Строгому митрополиту Филарету, главе Библейского общества, он нехотя отвечал на его директивные, отдающие духовным регламентом стихи лишь по просьбе пожилой красавицы Е.М.Хитрово и называл свою лирику «изнеженными звуками безумства, лени и страстей». Но это отнюдь не покаяние. Даже Библию поэт любви умел читать со своей точки зрения, и в его послании к Ф.Ф.Вигелю можно найти равную по остроумному озорству лишь «Гавриилиаде» положительную характеристику ветхозаветного города Содома, отличавшегося «вежливым грехом», просвещением, гостеприимством и «красотой нестрогих дев».
Мы часто именуем Пушкина православным поэтом, но прочитайте внимательнее его смешное стихотворение о жертвах страсти нежной «Христос воскрес» (1821) или пылкое любовное письмо к недоброй, расчетливой и чувственной красавице-польке Каролине Собаньской: «Ваши пальцы коснулись моего лба… Это прикосновение… обратило меня в католика». Да, так оно и было – на секунду. Пушкин, как и вдохновенный говорун Тютчев, очень умел сказать увлеченной им женщине в нужный момент именно то, что она жаждет услышать. И сам себе верил, как оно в таких случаях и должно быть.

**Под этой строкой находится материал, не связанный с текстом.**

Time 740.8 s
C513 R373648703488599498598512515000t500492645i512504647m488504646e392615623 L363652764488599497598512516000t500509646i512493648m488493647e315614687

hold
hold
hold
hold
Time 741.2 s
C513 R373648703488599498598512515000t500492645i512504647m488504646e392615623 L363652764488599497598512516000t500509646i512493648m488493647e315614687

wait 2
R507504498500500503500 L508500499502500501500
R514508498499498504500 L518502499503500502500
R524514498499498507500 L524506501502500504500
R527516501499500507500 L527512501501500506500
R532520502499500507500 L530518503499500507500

Но наш поэт – не гоголевский Андрий из «Тараса Бульбы» и даже не вечный девственник Чаадаев с его эстетской, кабинетной любовью к красиво оформленному гениальными художниками и музыкантами католицизму и декоративному папству. И не в том дело, что как бы обобщая опыт своих взаимоотношений с С.Киселевой, Воронцовой и Собаньской, Пушкин говорил, что польские кокетки самые ветреные и неблагопристойные. Это и так все знали, включая императора Александра I, многолетнего любовника красавицы-польки М.А.Нарышкиной. Куда важнее, что поэт вписал в альбом «демона» Собаньской свой лирический шедевр – стихотворение «Что в имени тебе моем?» Это достойная плата корыстной красавице за мучительные наслаждения скоротечной любовной страсти.

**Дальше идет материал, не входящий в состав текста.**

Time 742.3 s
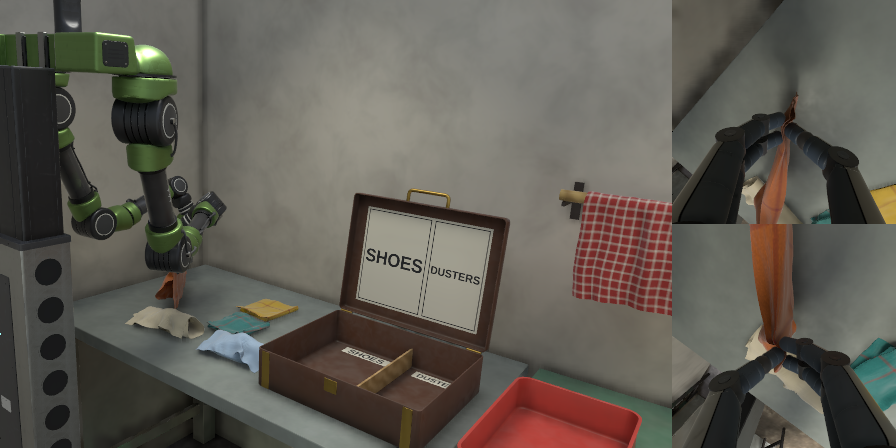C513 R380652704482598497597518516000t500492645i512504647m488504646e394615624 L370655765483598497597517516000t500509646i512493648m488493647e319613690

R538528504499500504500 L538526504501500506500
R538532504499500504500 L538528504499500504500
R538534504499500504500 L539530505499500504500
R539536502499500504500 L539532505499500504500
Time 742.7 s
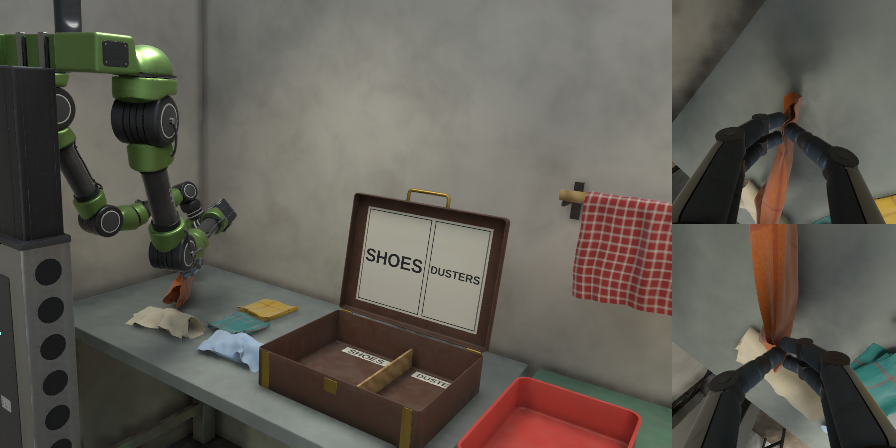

Стихотворение это, как и вся любовная лирика Пушкина, гениально и вполне самобытно развивает батюшковскую тему «памяти сердца». В любви память и забвение играют роль первостепенную, вокруг них вращаются все мысли, чувства и милые ссоры влюбленных. Пушкину в высшей степени свойствен роковой для любивших его женщин и спасительный для поэта «донжуанский» дар забвенья – черта характера настоящего мужчины. Но он умел вовремя вспомнить («Я думал, сердце позабыло…»). Это важно и для понимания сильных движений лирического чувства поэта.

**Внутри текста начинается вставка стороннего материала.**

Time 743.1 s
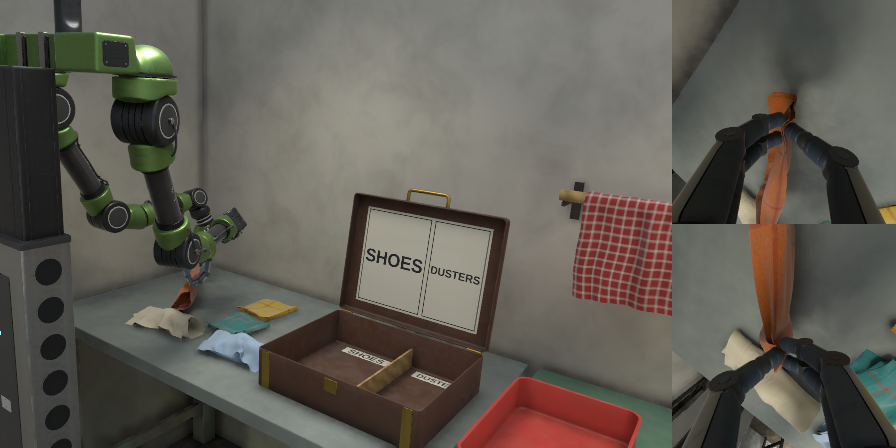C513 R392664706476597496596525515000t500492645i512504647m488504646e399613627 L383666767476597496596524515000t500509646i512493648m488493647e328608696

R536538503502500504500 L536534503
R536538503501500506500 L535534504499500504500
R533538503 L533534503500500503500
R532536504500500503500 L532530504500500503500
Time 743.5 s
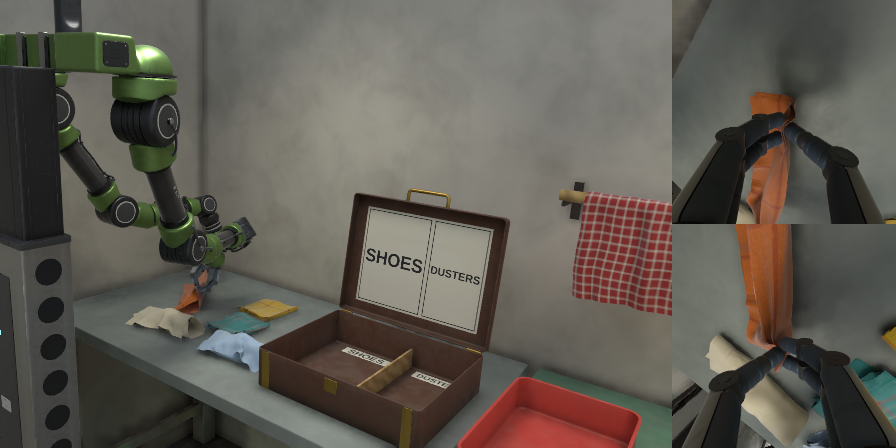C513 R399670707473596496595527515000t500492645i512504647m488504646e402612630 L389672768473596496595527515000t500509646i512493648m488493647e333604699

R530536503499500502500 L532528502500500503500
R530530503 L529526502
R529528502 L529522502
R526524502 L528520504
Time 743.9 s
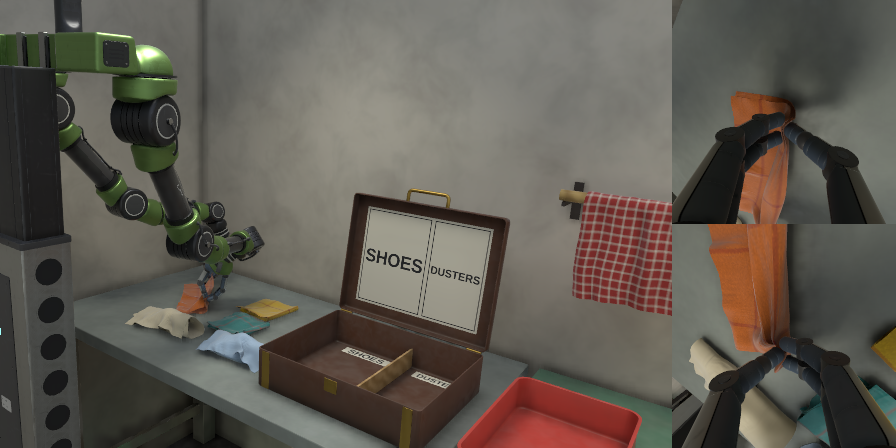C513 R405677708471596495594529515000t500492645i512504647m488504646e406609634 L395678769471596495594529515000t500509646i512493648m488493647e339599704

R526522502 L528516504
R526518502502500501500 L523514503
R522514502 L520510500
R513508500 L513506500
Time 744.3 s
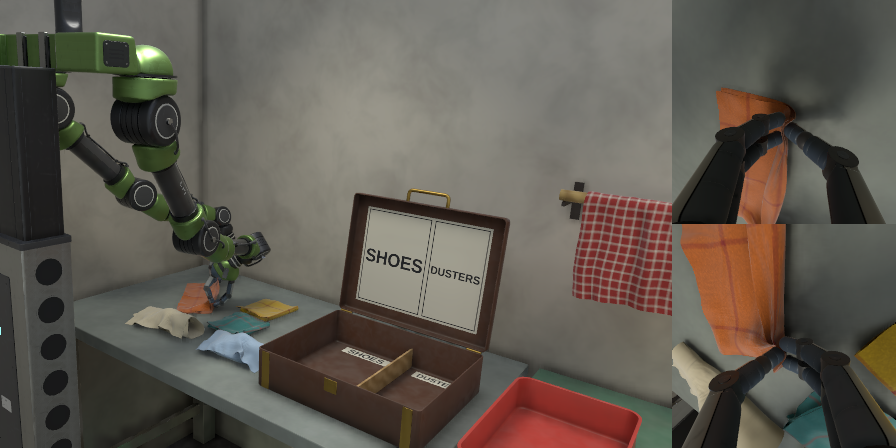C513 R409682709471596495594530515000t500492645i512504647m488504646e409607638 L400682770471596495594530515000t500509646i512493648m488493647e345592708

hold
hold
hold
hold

И в юные годы он мог спокойно сказать: «И вы забыты мной, изменницы младые…» Но вершина здесь, конечно, знаменитое послание к А.П.Керн, начинающееся с бессмертной строки «Я помню чудное мгновенье…» и спокойно переходящее затем к потрясшим еще философа В.В.Розанова простодушным в своей откровенности словам:
И я забыл твой голос нежный,
Твои небесные черты.
Розанов верно сказал: «Это стихотворение к А.П.Керн, повторенное в отношении к тысяче предметов, и образует поэзию Пушкина, ценное у Пушкина, правду Пушкина… И все так же забывал Пушкин, и на этом забвении основывалась его сила; т.е. сила к новому и столь же правдивому восхищению перед совершенно противоположным!» Но стоит пойти дальше и сопоставить это послание с другим «воспоминательным» стихотворением, обращенным к умершей в далекой Италии одесской красавице Амалии Ризнич:
Но недоступная черта меж нами есть.
Напрасно чувство возбуждал я:
Из равнодушных уст я слышал смерти весть
И равнодушно ей внимал я.
…………………………………
Где муки, где любовь?..
Не только забвение, но и равнодушие… А ведь все это было – и трудная любовь, и муки ревности, и вечная, как оказалось, разлука, смерть загадочной возлюбленной, тревожная память, взволнованное, полное странной надежды призывание дорогой тени… Но затем ушло из памяти живого, смертного человека и осталось в любовной лирике гениального русского поэта, рядом с «Цветком», «Сожженным письмом», стихотворениями «Для берегов отчизны дальной…», «Не пой, красавица, при мне…», «Когда б не смутное влеченье…», «Я думал, сердце позабыло…», «Нет, я не дорожу мятежным наслажденьем…», «На холмах Грузии лежит ночная мгла…», «Подъезжая под Ижоры…», «Я вас любил: любовь еще, быть может…» Пушкин очень хорошо знал, что любовь связана со смертью (см. «Андрея Шенье», «Прозерпину» и «Клеопатру»). Но видел в ней одну из главных сил вечной жизни. И сохранил для нас свои глубокие думы, чувства и прозрения в шедеврах любовной лирики, которые понимает и как бы заново переживает с великим поэтом каждый внимательный и благодарный читатель.